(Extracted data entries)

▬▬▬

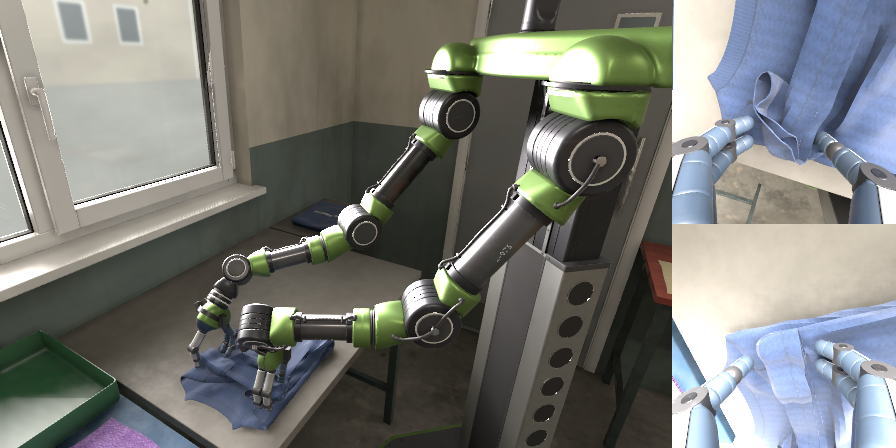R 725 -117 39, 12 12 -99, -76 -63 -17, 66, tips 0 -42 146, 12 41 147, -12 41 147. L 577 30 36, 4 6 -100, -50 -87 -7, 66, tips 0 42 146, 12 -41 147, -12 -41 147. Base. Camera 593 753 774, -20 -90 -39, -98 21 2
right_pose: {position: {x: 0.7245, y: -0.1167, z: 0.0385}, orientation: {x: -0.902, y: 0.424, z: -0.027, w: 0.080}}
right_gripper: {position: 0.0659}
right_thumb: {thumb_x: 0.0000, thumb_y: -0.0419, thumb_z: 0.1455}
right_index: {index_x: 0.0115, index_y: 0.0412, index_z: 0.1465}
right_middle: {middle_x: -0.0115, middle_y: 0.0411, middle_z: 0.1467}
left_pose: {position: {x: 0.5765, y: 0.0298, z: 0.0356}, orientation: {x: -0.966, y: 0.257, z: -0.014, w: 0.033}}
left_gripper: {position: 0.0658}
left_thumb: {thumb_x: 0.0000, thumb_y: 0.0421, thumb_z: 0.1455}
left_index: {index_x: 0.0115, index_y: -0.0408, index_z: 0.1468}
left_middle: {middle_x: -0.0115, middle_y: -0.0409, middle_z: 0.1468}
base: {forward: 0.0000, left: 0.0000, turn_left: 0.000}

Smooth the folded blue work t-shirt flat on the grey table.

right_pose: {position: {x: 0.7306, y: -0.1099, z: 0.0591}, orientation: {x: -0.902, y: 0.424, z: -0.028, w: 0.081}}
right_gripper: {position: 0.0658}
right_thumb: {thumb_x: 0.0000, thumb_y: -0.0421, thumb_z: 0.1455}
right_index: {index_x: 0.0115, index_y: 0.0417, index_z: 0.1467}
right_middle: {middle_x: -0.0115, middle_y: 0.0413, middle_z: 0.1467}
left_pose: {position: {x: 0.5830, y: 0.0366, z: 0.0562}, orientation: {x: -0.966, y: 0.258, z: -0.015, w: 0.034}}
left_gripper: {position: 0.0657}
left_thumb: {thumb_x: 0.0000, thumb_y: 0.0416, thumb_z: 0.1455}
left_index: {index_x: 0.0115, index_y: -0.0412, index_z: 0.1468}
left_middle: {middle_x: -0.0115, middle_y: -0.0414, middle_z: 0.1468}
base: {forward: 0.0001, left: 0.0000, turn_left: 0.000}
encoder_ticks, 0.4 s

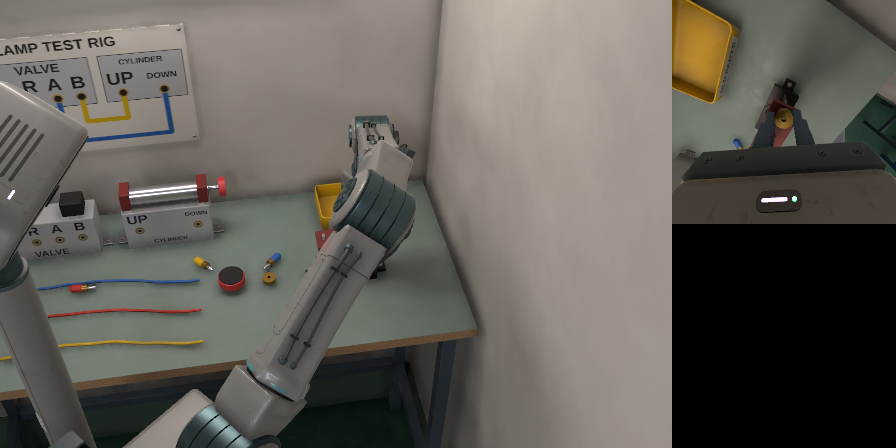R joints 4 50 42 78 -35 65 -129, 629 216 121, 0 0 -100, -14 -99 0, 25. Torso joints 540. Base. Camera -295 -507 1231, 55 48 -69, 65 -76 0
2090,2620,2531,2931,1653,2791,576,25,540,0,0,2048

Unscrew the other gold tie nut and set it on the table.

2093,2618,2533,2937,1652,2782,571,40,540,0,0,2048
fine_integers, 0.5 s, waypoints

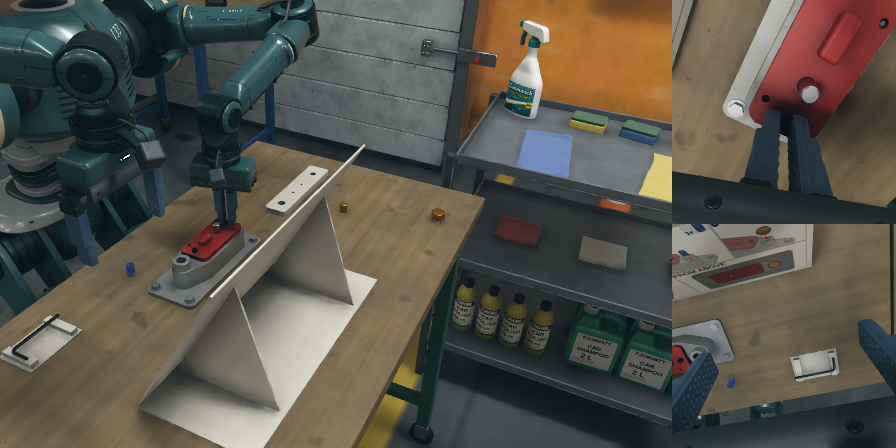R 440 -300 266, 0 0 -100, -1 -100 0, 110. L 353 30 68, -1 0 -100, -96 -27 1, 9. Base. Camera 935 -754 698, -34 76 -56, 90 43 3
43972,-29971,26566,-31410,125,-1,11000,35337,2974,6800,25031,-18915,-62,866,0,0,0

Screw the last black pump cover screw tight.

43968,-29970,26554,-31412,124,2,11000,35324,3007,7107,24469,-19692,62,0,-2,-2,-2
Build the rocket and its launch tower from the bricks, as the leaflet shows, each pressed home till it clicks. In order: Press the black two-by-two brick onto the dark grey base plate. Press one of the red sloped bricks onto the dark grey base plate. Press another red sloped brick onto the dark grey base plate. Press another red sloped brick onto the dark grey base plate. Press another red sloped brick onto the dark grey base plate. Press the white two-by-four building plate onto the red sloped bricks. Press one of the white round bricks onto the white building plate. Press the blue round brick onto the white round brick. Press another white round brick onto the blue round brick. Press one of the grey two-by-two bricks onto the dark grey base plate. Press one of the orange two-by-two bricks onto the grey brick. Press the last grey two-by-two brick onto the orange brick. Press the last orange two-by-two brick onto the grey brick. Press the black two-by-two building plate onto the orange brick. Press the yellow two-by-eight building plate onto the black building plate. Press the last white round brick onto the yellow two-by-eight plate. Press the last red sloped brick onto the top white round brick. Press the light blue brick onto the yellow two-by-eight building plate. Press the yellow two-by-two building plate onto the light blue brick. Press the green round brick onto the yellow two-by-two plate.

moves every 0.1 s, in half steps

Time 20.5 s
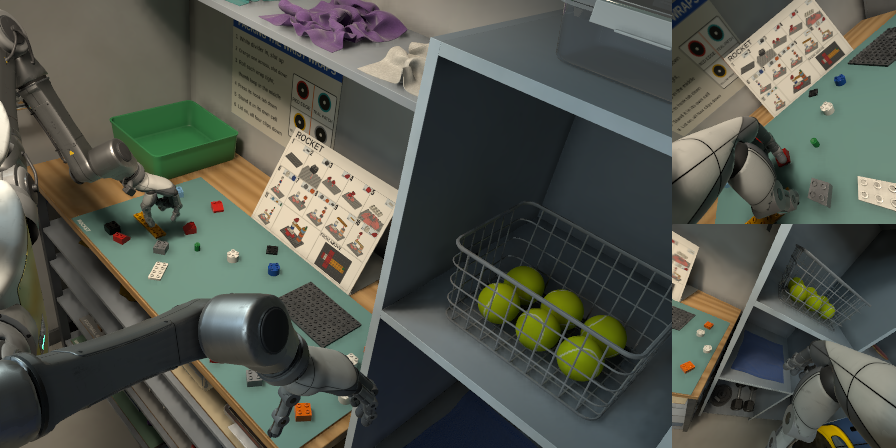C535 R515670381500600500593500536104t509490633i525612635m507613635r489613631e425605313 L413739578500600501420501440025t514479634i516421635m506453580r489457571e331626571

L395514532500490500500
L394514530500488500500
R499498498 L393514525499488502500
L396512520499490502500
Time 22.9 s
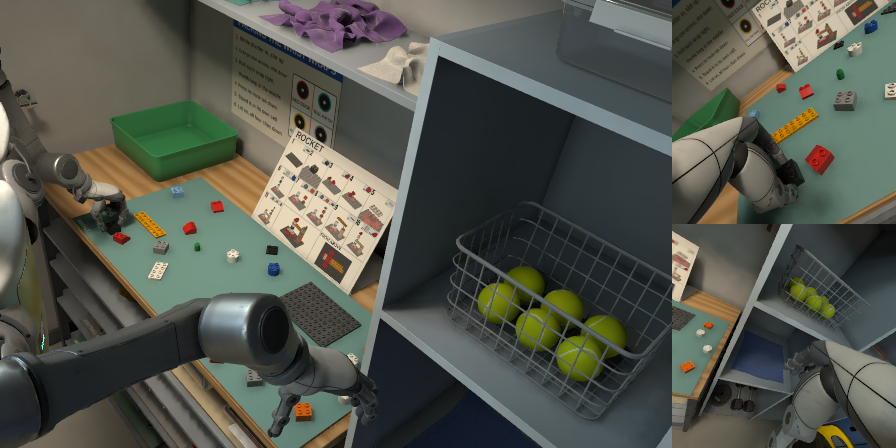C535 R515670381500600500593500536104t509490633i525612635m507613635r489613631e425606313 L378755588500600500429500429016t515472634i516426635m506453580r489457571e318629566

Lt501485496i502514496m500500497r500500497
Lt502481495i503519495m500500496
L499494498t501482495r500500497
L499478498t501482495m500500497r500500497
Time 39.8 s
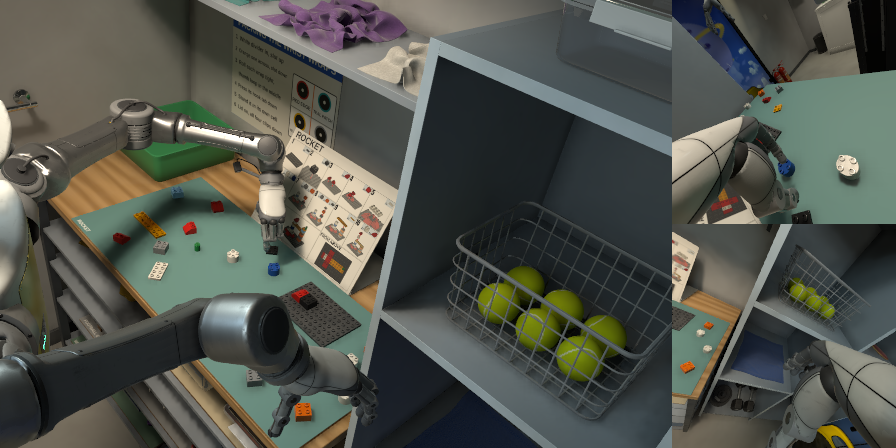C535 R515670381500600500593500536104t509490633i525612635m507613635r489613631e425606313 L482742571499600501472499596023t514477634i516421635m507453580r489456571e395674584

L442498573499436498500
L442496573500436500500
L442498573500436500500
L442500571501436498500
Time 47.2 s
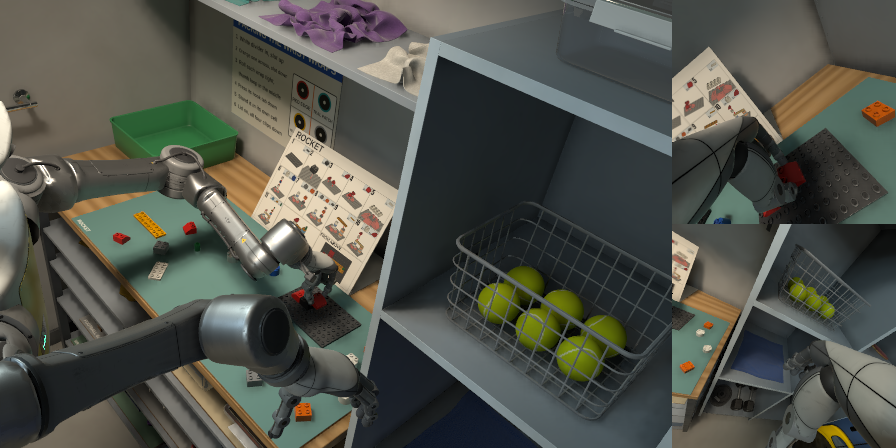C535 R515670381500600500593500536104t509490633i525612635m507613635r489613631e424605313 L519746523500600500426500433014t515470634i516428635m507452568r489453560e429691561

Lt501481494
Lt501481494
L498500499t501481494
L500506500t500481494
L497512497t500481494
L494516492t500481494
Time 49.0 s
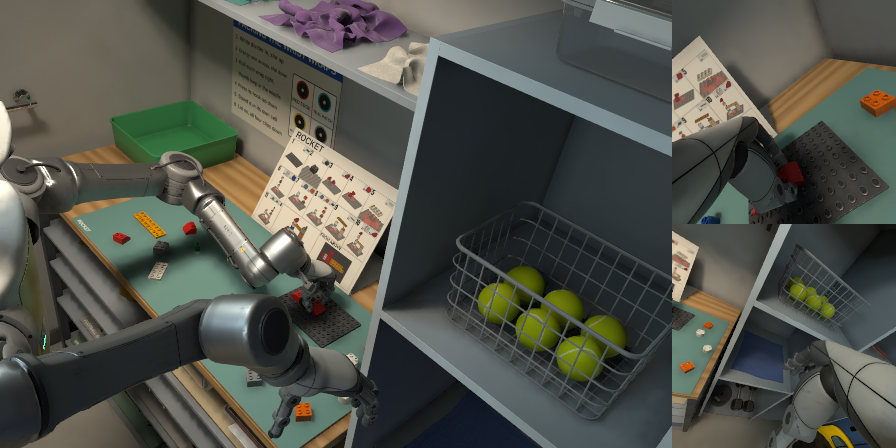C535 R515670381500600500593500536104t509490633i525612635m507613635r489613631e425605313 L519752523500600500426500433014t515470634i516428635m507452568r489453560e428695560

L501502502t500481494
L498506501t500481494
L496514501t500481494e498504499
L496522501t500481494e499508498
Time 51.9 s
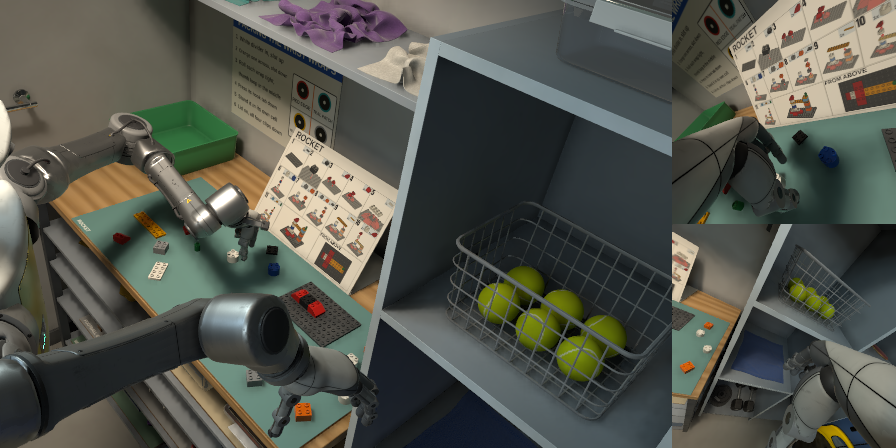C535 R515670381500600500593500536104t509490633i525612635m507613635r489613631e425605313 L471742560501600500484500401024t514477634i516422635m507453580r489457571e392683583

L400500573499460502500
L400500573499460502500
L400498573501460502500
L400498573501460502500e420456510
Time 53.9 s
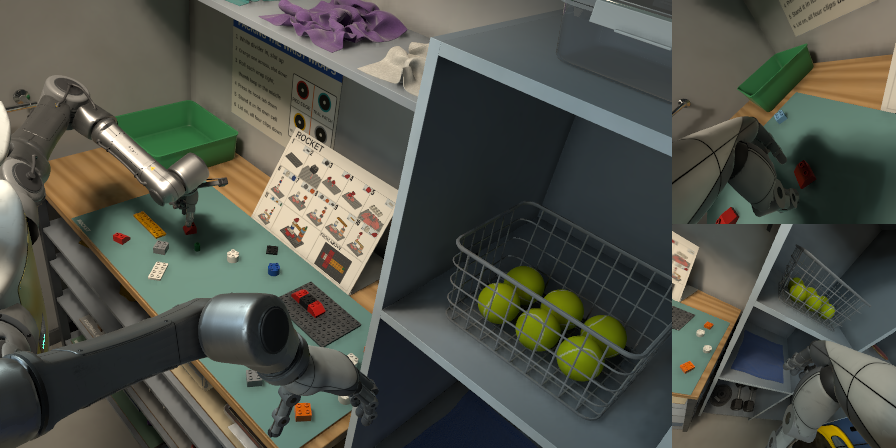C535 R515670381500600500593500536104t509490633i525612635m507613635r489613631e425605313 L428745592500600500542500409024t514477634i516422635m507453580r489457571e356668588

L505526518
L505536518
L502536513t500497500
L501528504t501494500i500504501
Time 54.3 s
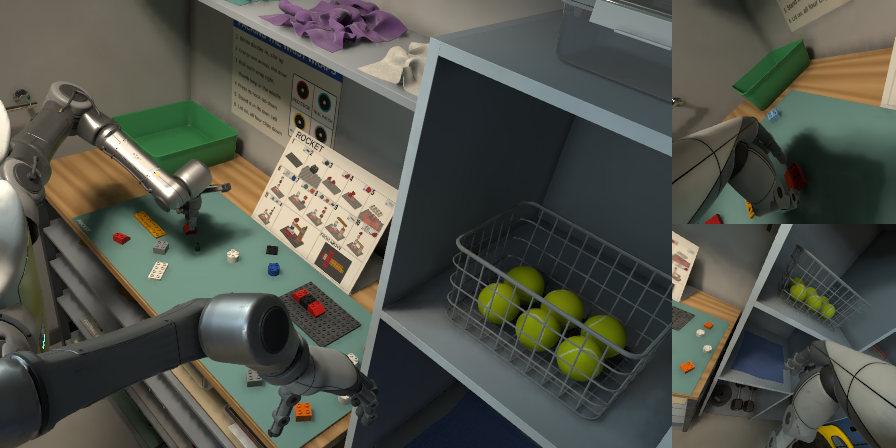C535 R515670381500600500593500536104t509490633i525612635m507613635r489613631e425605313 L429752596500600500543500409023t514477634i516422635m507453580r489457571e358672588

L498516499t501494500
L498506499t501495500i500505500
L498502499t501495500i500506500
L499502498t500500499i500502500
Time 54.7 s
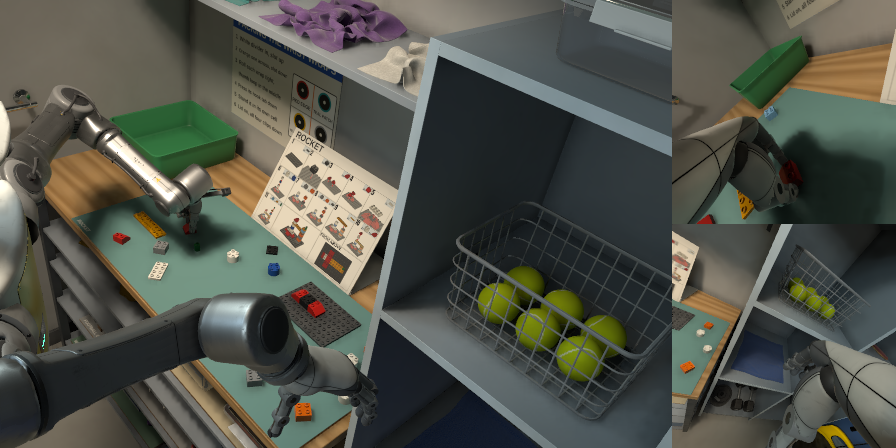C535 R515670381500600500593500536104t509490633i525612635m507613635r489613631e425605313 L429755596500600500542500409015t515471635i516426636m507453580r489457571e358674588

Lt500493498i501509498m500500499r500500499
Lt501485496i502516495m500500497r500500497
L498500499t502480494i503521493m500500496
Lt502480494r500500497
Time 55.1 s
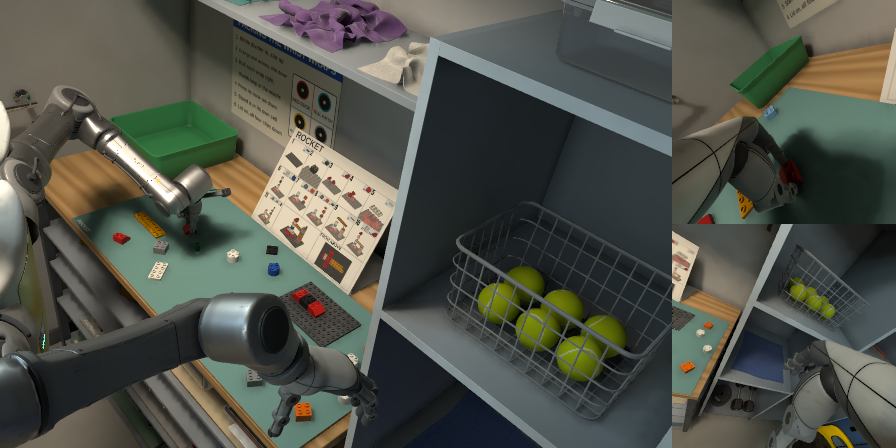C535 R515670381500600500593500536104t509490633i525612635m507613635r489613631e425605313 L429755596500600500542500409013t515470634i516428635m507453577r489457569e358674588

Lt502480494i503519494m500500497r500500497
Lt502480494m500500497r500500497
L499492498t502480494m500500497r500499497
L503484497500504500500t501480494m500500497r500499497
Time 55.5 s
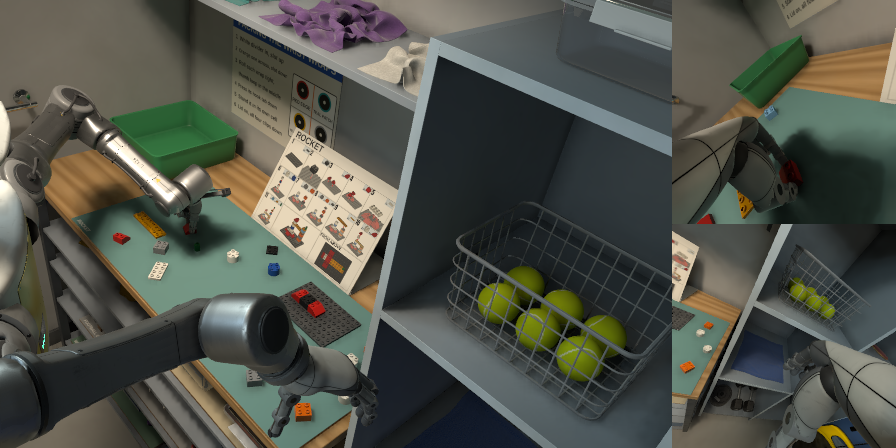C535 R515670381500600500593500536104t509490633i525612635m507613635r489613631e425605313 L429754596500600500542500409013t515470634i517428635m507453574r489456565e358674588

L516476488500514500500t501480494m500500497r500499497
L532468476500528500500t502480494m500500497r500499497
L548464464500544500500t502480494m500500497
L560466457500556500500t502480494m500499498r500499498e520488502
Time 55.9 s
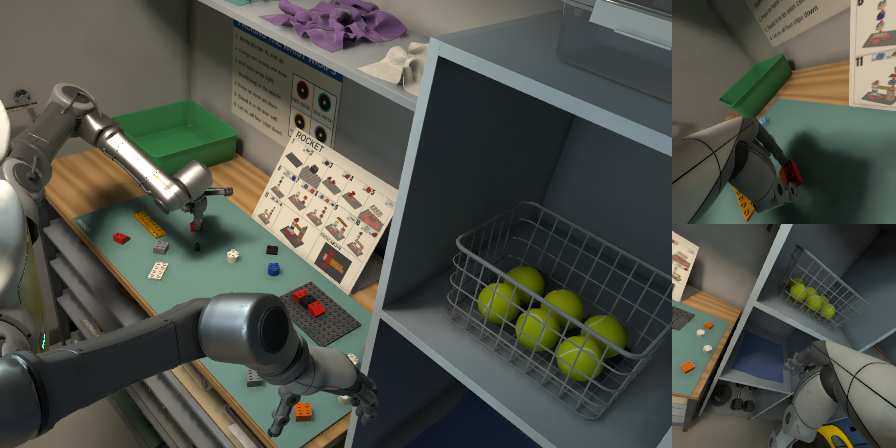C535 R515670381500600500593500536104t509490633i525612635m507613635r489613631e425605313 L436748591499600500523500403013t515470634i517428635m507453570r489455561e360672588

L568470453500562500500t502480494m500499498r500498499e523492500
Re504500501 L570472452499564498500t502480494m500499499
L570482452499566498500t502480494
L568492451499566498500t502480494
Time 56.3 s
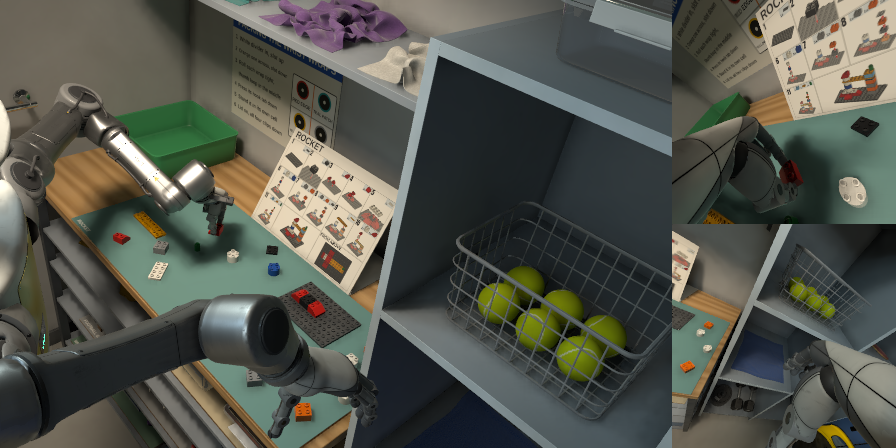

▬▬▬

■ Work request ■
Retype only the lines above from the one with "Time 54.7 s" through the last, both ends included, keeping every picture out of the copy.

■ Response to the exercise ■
Time 54.7 s
C535 R515670381500600500593500536104t509490633i525612635m507613635r489613631e425605313 L429755596500600500542500409015t515471635i516426636m507453580r489457571e358674588

Lt500493498i501509498m500500499r500500499
Lt501485496i502516495m500500497r500500497
L498500499t502480494i503521493m500500496
Lt502480494r500500497
Time 55.1 s
C535 R515670381500600500593500536104t509490633i525612635m507613635r489613631e425605313 L429755596500600500542500409013t515470634i516428635m507453577r489457569e358674588

Lt502480494i503519494m500500497r500500497
Lt502480494m500500497r500500497
L499492498t502480494m500500497r500499497
L503484497500504500500t501480494m500500497r500499497
Time 55.5 s
C535 R515670381500600500593500536104t509490633i525612635m507613635r489613631e425605313 L429754596500600500542500409013t515470634i517428635m507453574r489456565e358674588

L516476488500514500500t501480494m500500497r500499497
L532468476500528500500t502480494m500500497r500499497
L548464464500544500500t502480494m500500497
L560466457500556500500t502480494m500499498r500499498e520488502
Time 55.9 s
C535 R515670381500600500593500536104t509490633i525612635m507613635r489613631e425605313 L436748591499600500523500403013t515470634i517428635m507453570r489455561e360672588

L568470453500562500500t502480494m500499498r500498499e523492500
Re504500501 L570472452499564498500t502480494m500499499
L570482452499566498500t502480494
L568492451499566498500t502480494
Time 56.3 s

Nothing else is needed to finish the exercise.